The UK’s Post Office has is looking for suppliers to provide data centre hosting, application and infrastructure services under its new ‘tower’ IT services procurement framework.
In two tender documents issued today, the organisation explained its IT sourcing strategy for the near future.
"Over the next three years, Post Office Ltd will be undertaking a significant level of change to deliver its 2012-15 strategic priorities," it said. "[It] has undertaken a review of the existing supply chain and has chosen a strategic IT supply chain and optimal target operating model that adopt industry standards and good practice.
"The model chosen allows the provision of service towers being managed by a service integrator," it said. This refers to the practice of issuing separate contracts for various IT services, such as application development and desktop provision, and appointing one supplier to integrate and co-ordinate those services.
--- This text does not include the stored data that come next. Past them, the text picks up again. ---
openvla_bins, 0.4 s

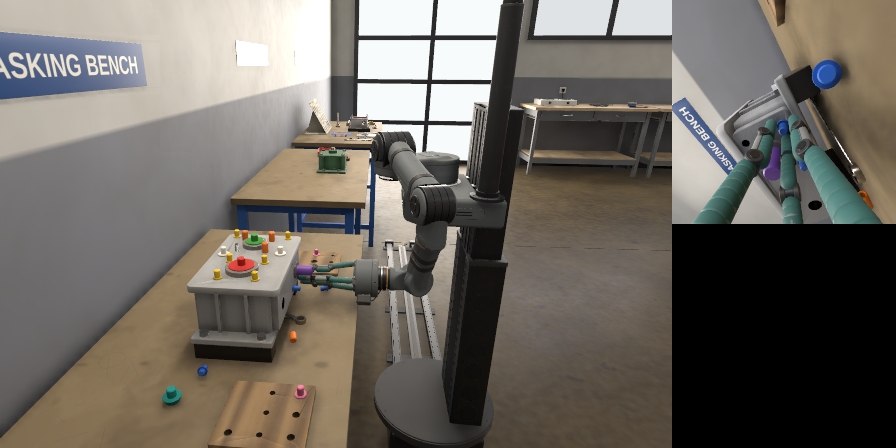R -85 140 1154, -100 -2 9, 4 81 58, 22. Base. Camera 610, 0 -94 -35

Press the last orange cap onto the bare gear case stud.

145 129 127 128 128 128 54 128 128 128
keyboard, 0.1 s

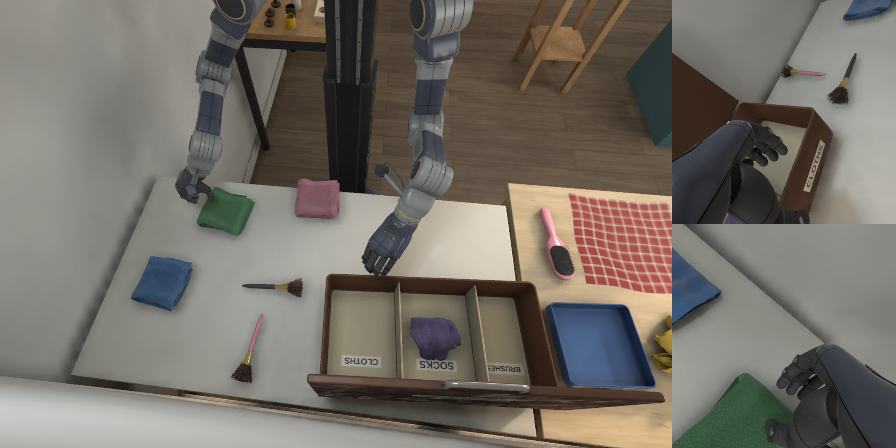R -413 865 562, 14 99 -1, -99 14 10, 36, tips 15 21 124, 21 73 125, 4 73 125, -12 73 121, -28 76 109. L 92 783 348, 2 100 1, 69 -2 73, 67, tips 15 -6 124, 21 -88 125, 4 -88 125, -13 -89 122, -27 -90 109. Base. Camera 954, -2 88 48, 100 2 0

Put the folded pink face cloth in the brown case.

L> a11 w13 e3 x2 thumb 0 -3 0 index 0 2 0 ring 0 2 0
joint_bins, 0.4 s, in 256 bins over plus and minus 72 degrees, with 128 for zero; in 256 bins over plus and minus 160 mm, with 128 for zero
The Post Office is in the process of appointing that service integrator, but today tendered two of the ‘tower’ contracts. One, worth up to £600 million over two years, is for ‘application and infrastructure services‘. The other, for managed data centre services, is worth up to £60 million over the same period.
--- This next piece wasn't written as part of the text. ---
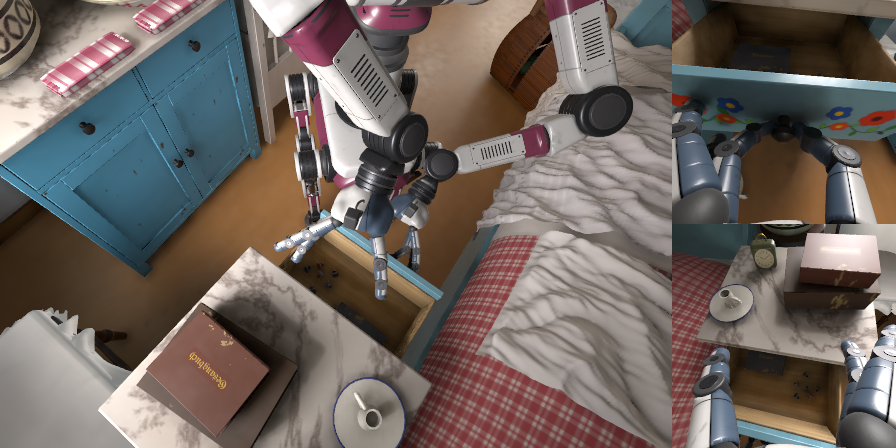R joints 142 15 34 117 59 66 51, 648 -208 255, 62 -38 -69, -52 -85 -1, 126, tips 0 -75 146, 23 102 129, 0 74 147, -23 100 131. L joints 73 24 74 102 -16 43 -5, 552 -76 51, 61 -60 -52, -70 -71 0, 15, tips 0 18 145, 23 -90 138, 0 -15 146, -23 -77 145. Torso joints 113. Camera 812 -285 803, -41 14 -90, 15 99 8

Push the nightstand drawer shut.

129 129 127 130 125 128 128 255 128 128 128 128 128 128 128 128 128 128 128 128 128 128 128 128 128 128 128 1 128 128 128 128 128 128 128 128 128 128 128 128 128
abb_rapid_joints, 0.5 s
The tower IT services procurement model is increasingly common in government departments and large organisations. Last year, the Ministry of Justice revealed its plan to move from "the current end-to-end contracts by line of business to an MoJ-wide service tower model", and energy infrastructure operator National Grid began its move to the tower model.
In March of this year, the Post Office announced a £1.34 billion investment plan to ‘modernise’ its network of 11,800 branches. Technology plays a significant role in that transformation: the Post Office plans to install contactless payment infrastructure in all the branches, making it the "biggest user of contactless payments acceptance technology in Europe".
It is also vying to become one of the third-party "identity service providers" that supports the government federated Identity Assurance scheme. This will allow citizens to reuse identity credentials issued by private companies, and the Post Office, to access government services.
The government announced plans to convert the Post Office into a mutual organisation, funded by customers and other members in 2010.
"We believe that the Post Office can become a genuine front office for government," wrote Vince Cable, secretary of state for Business, Innovation and Skills in a report entitled ‘Securing the Post Office Network in the Digital Age’. "We believe in a Post Office with a public mission, and the Post Office will not be for sale."
"But we do not think that the current ownership arrangements, where government acts as ultimate 100% shareholder, always serve the best interests of the Post Office. So we have put forward proposals in the Postal Services Bill that would, in time, allow the Post Office to be converted to a mutual."
The government reiterated its commitment to this strategy last month, following a public consultation.